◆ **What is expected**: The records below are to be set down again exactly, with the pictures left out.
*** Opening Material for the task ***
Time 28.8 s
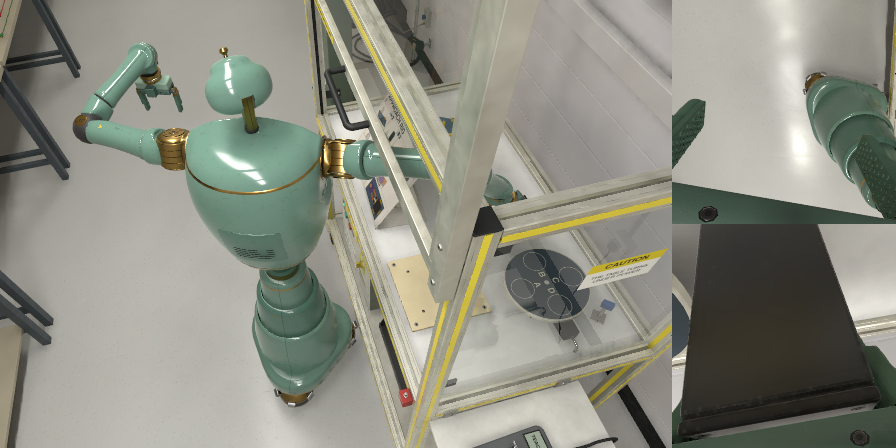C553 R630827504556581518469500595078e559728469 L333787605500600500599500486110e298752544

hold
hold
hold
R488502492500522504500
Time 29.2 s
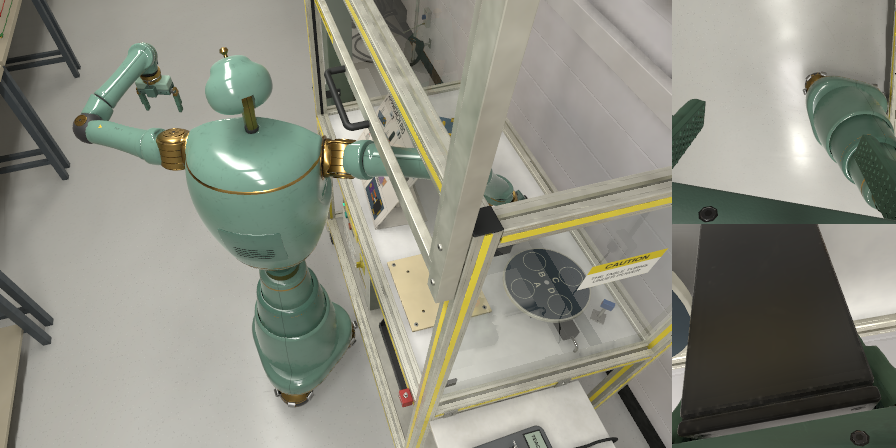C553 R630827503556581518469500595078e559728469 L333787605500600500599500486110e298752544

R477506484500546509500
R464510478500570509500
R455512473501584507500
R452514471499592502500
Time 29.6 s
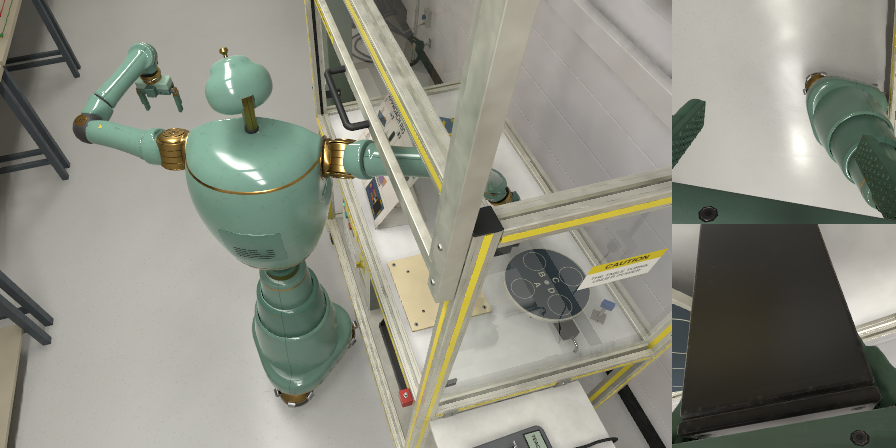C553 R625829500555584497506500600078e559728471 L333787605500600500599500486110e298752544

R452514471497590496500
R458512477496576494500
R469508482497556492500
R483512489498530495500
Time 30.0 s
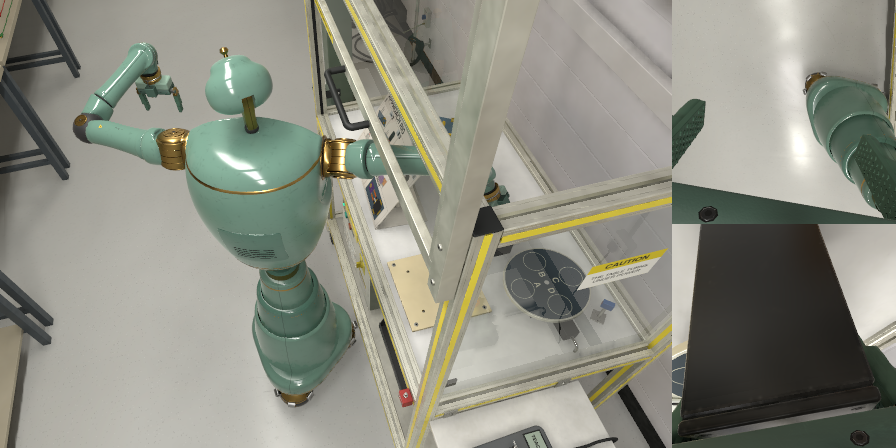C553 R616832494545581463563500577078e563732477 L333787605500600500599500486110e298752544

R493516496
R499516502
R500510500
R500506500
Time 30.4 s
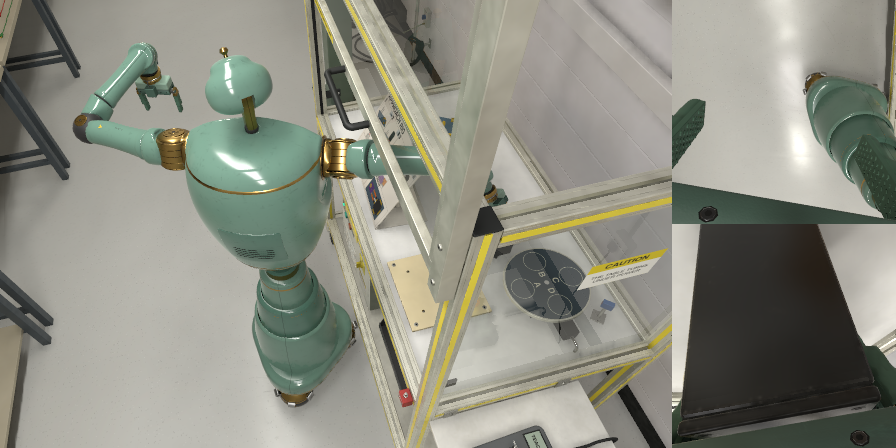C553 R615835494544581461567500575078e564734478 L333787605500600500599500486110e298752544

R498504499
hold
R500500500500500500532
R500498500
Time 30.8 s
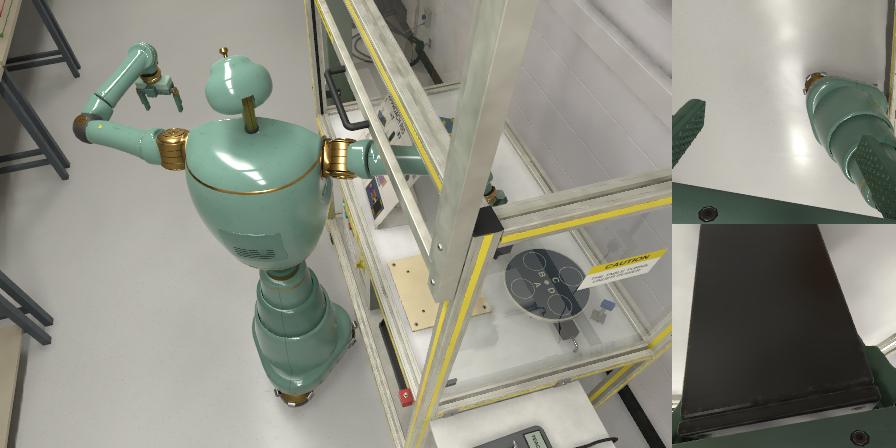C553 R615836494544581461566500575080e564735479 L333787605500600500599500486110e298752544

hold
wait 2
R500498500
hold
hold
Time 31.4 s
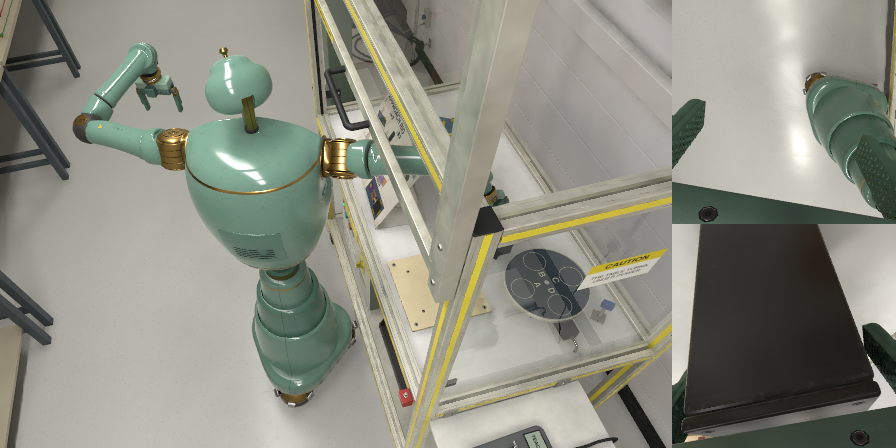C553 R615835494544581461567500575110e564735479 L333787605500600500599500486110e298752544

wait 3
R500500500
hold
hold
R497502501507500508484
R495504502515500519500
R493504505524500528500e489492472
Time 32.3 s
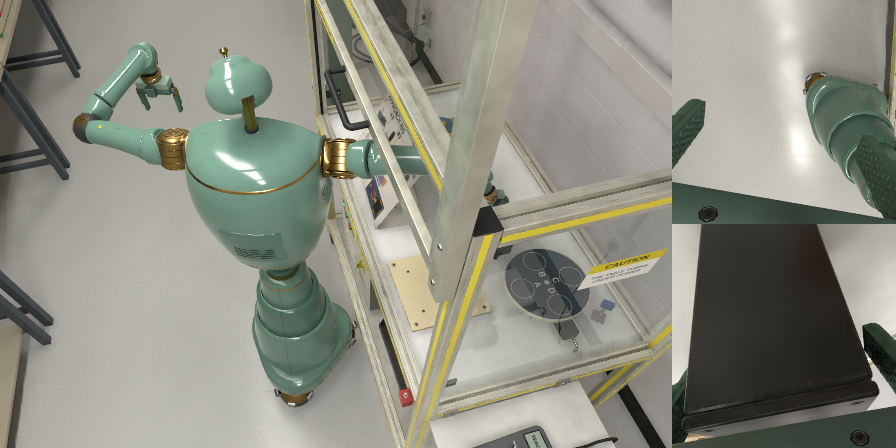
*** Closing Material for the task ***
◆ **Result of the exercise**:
Time 28.8 s
C553 R630827504556581518469500595078e559728469 L333787605500600500599500486110e298752544

hold
hold
hold
R488502492500522504500
Time 29.2 s
C553 R630827503556581518469500595078e559728469 L333787605500600500599500486110e298752544

R477506484500546509500
R464510478500570509500
R455512473501584507500
R452514471499592502500
Time 29.6 s
C553 R625829500555584497506500600078e559728471 L333787605500600500599500486110e298752544

R452514471497590496500
R458512477496576494500
R469508482497556492500
R483512489498530495500
Time 30.0 s
C553 R616832494545581463563500577078e563732477 L333787605500600500599500486110e298752544

R493516496
R499516502
R500510500
R500506500
Time 30.4 s
C553 R615835494544581461567500575078e564734478 L333787605500600500599500486110e298752544

R498504499
hold
R500500500500500500532
R500498500
Time 30.8 s
C553 R615836494544581461566500575080e564735479 L333787605500600500599500486110e298752544

hold
wait 2
R500498500
hold
hold
Time 31.4 s
C553 R615835494544581461567500575110e564735479 L333787605500600500599500486110e298752544

wait 3
R500500500
hold
hold
R497502501507500508484
R495504502515500519500
R493504505524500528500e489492472
Time 32.3 s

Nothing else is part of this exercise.